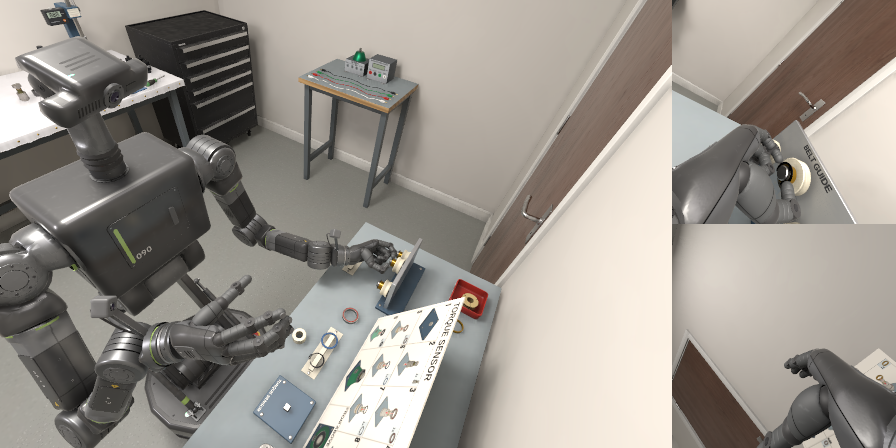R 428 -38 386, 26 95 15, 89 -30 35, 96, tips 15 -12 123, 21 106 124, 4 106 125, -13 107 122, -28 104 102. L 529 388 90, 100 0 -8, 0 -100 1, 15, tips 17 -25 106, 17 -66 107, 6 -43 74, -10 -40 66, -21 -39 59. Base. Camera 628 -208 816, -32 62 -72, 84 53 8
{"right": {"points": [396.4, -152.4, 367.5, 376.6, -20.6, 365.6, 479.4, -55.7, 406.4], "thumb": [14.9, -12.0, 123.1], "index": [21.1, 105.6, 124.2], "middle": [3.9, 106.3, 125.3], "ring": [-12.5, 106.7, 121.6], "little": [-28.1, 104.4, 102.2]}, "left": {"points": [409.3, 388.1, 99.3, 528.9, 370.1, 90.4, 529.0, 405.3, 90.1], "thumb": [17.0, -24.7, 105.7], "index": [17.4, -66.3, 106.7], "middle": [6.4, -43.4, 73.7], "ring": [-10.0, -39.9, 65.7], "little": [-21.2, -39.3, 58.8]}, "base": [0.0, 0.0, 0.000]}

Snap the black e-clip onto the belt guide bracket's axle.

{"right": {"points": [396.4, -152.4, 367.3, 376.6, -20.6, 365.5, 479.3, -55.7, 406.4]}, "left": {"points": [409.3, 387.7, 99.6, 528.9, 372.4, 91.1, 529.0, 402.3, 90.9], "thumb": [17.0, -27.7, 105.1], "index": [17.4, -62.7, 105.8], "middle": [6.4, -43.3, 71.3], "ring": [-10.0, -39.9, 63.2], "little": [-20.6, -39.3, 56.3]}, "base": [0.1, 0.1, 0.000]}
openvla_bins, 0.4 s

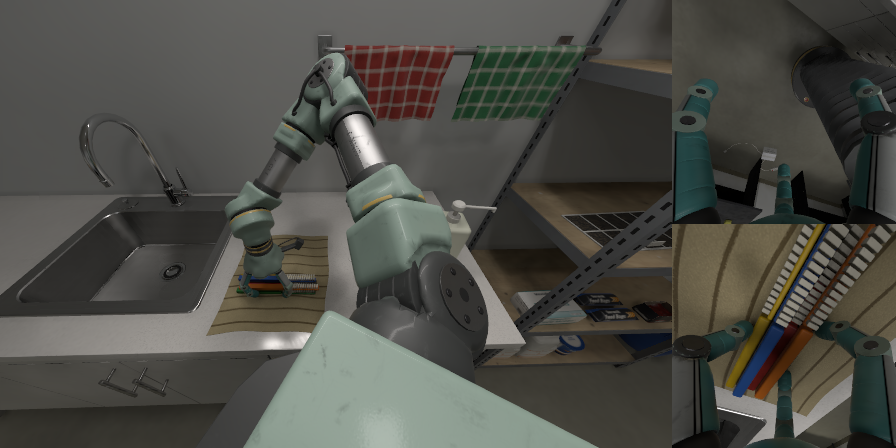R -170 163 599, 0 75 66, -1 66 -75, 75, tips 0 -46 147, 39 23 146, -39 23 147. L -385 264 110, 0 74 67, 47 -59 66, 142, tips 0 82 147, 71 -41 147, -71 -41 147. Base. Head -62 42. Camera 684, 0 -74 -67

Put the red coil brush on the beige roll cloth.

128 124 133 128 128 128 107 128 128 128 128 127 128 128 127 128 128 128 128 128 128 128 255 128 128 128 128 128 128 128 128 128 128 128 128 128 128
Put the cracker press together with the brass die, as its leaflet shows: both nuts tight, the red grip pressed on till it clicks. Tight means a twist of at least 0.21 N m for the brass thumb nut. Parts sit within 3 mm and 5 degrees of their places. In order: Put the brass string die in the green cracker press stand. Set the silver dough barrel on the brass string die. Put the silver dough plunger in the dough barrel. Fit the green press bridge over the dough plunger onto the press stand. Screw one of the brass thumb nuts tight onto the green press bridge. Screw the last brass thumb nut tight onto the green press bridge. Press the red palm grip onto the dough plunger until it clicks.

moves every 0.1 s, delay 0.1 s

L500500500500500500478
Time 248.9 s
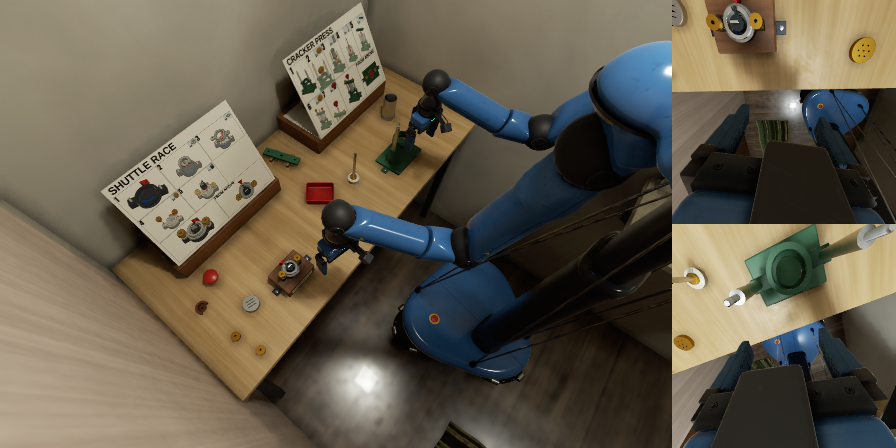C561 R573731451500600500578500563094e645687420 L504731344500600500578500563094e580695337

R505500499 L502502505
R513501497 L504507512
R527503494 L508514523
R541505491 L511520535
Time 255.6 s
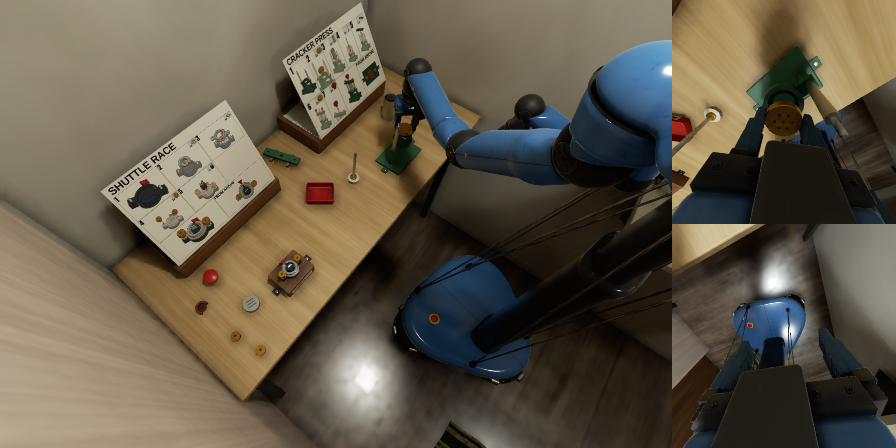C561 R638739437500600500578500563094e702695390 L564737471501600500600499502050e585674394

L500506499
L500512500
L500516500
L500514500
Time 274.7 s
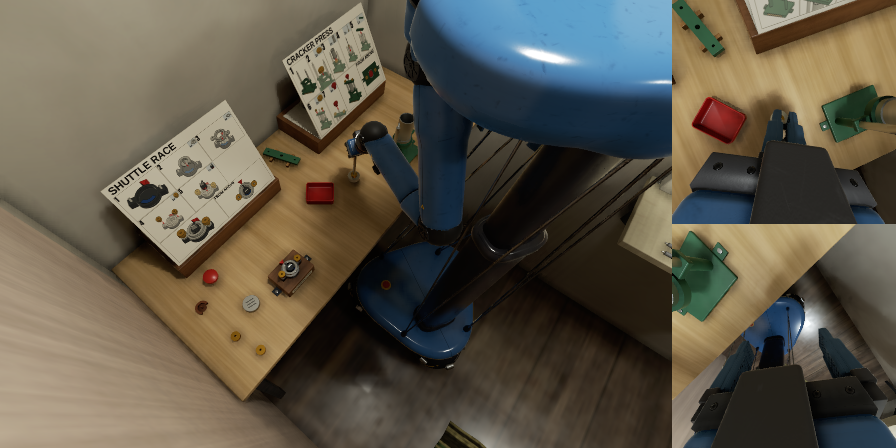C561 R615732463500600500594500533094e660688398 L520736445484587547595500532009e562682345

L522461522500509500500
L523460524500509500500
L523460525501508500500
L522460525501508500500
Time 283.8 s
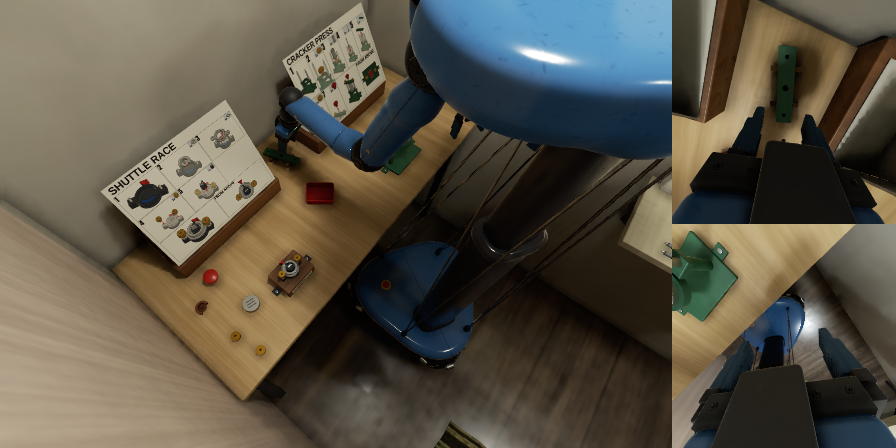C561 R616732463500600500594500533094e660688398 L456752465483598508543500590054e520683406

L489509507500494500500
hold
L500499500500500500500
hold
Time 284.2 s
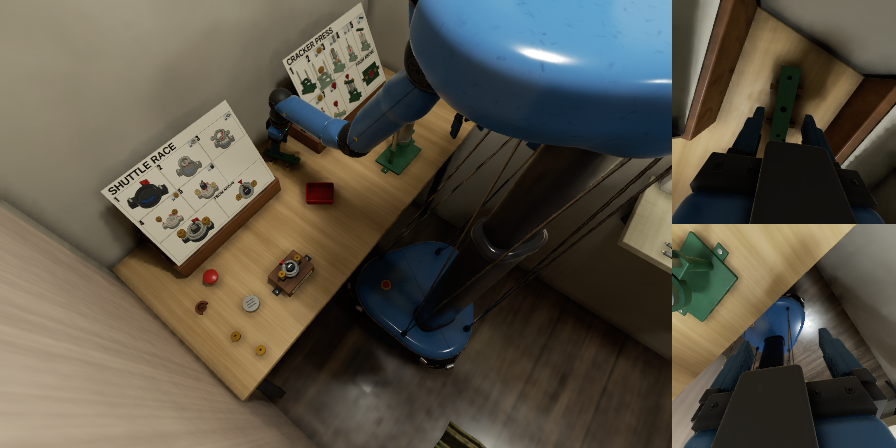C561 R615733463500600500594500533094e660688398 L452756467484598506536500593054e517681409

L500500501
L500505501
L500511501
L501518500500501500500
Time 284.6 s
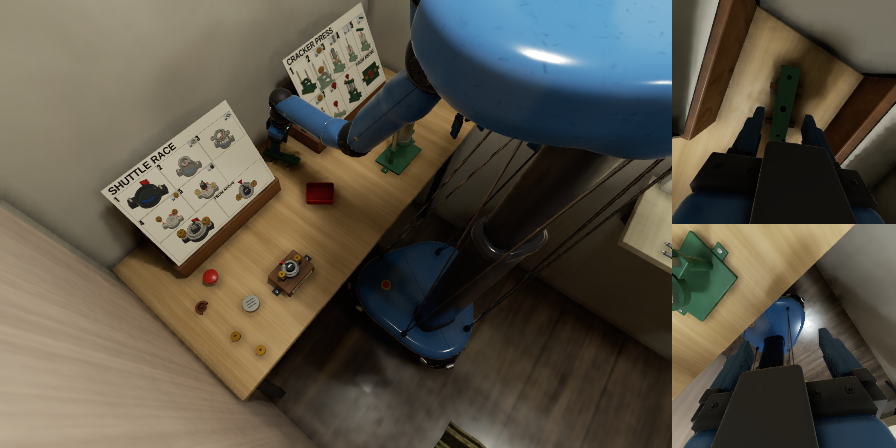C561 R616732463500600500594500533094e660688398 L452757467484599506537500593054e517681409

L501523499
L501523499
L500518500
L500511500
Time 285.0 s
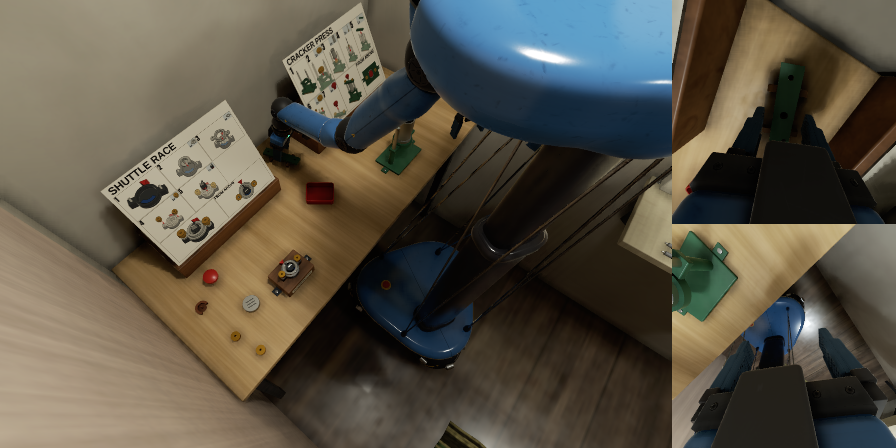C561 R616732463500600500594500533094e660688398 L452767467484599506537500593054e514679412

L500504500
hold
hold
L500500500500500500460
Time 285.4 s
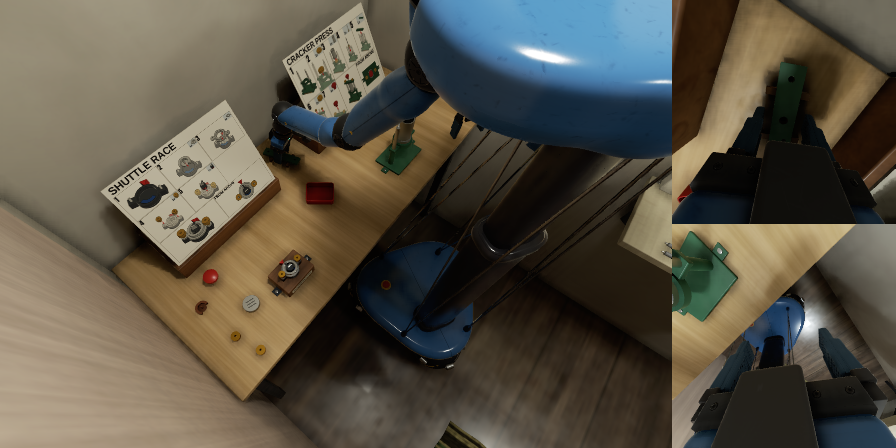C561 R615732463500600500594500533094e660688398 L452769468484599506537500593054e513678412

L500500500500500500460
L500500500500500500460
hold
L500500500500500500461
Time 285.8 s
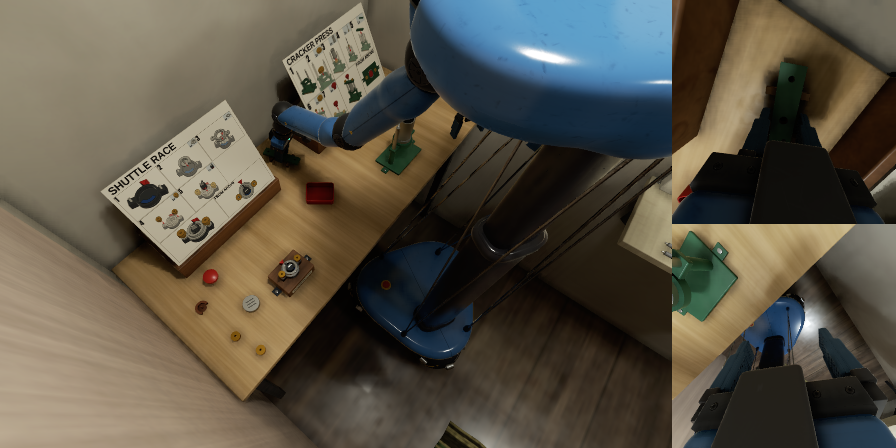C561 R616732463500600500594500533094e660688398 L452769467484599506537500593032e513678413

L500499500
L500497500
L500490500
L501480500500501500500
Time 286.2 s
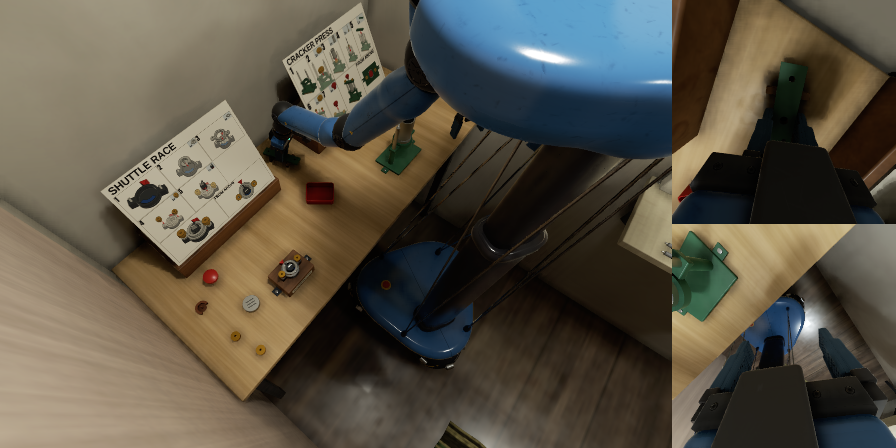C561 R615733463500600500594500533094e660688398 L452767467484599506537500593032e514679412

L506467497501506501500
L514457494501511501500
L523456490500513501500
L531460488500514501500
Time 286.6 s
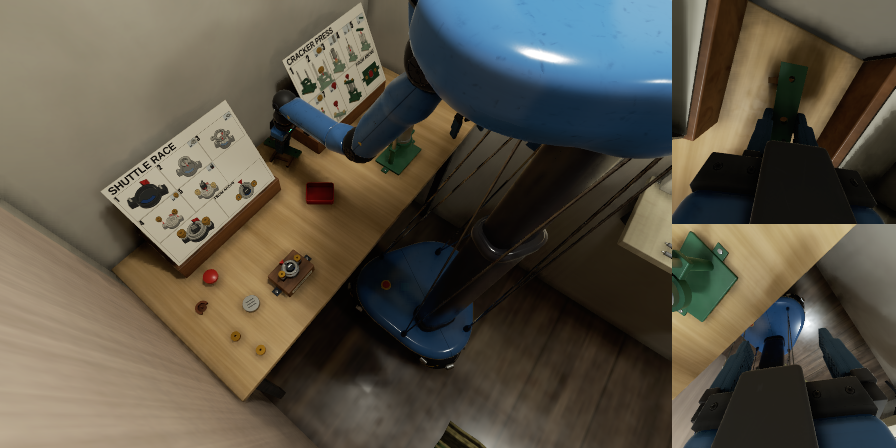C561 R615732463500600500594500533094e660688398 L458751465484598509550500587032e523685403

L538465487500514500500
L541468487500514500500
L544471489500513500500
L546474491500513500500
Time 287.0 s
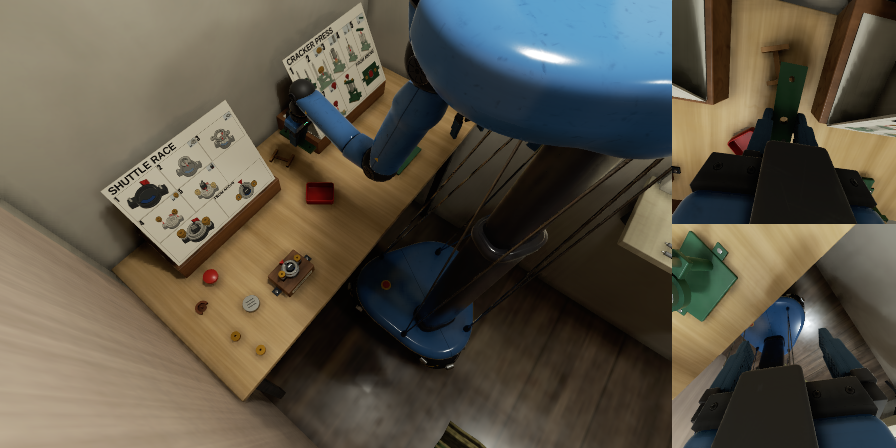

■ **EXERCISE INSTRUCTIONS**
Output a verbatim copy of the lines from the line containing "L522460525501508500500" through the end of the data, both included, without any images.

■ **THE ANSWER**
L522460525501508500500
Time 283.8 s
C561 R616732463500600500594500533094e660688398 L456752465483598508543500590054e520683406

L489509507500494500500
hold
L500499500500500500500
hold
Time 284.2 s
C561 R615733463500600500594500533094e660688398 L452756467484598506536500593054e517681409

L500500501
L500505501
L500511501
L501518500500501500500
Time 284.6 s
C561 R616732463500600500594500533094e660688398 L452757467484599506537500593054e517681409

L501523499
L501523499
L500518500
L500511500
Time 285.0 s
C561 R616732463500600500594500533094e660688398 L452767467484599506537500593054e514679412

L500504500
hold
hold
L500500500500500500460
Time 285.4 s
C561 R615732463500600500594500533094e660688398 L452769468484599506537500593054e513678412

L500500500500500500460
L500500500500500500460
hold
L500500500500500500461
Time 285.8 s
C561 R616732463500600500594500533094e660688398 L452769467484599506537500593032e513678413

L500499500
L500497500
L500490500
L501480500500501500500
Time 286.2 s
C561 R615733463500600500594500533094e660688398 L452767467484599506537500593032e514679412

L506467497501506501500
L514457494501511501500
L523456490500513501500
L531460488500514501500
Time 286.6 s
C561 R615732463500600500594500533094e660688398 L458751465484598509550500587032e523685403

L538465487500514500500
L541468487500514500500
L544471489500513500500
L546474491500513500500
Time 287.0 s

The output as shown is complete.